Now consider Equation (33) (or, equivalently, Equation (31) with the condition $\tilde{S}(\beta ,\xi )=0$) at the critical point $\alpha =1/4$ ($\beta =16$), preserving all the terms $O(1/L^2)$. This gives:

$$\begin{array}{c}\hfill L_c^2-\frac{128}{3}{L}_c+\frac{256}{3}\left(\frac{40}{9}+\widehat{\Pi }\right)=0.\end{array}$$

(34)

Solving Equation (34), we have two standard solutions:

$$L_{c,\pm }=\frac{64}{3}\left(1\pm \sqrt{d_2\left(\xi \right)}\right),d_2\left(\xi \right)=1-\frac{3}{16}\left(\frac{40}{9}+\widehat{\Pi }\right)=\frac{1}{6}-\frac{3}{16}\widehat{\Pi }$$

(35)

and we have for the “+” solution (the “−” one is nonphysical):

$${\overline{L}}_c=28.0981,{\overline{N}}_c=2.85.$$

(36)

The results of Equation (36) are completely consistent with the recent results of [29].

5. Conclusions

We have presented a study of D$\chi$SB in QED${}_3$, including an exact computation of $1/N^2$ corrections to the SD equation and considering the full $\xi$-dependence of the gap equation. Following Nash, the renormalization constant of the wave function was resummed at the level of the gap equation, which led to a gauge-invariant critical number of fermion flavours, ${\overline{N}}_c=2.85$, in full accordance with the result of Ref. [29].
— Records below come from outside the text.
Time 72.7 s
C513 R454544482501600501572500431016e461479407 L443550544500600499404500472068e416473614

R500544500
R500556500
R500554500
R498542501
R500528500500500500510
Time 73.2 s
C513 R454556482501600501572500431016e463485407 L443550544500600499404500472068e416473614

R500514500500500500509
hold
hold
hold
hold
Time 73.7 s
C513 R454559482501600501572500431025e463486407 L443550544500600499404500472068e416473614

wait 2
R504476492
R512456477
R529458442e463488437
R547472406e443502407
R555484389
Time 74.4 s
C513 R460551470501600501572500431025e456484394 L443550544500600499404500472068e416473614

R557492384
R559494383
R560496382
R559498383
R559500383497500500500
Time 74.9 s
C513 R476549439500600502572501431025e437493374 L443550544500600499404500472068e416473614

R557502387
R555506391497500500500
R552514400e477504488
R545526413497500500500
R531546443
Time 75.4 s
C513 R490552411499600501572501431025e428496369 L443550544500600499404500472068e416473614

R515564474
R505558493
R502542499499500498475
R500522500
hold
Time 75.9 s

As noted in [49,52,53,54], the limit of the large N for the photon propagator in QED${}_3$ has exactly the same dependence on momentum as in the so-called reduced QED [55,56,57,58,59]. One of the differences is that the gauge fixing parameter in reduced QED is half as much as in QED${}_3$. This difference can be accounted for using our current QED${}_3$ results along with multi-loop results obtained in [48,49,52,53,54]. The case of reduced QED and its relation to the generation of a dynamic gap in graphene, which is the subject of active current research, see, e.g., reviews [60,61,62], were considered in our article [63].